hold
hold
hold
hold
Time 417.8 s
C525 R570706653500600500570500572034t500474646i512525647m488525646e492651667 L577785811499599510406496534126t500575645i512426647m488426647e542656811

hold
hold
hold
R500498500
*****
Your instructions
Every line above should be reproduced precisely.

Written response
hold
hold
hold
hold
Time 417.8 s
C525 R570706653500600500570500572034t500474646i512525647m488525646e492651667 L577785811499599510406496534126t500575645i512426647m488426647e542656811

hold
hold
hold
R500498500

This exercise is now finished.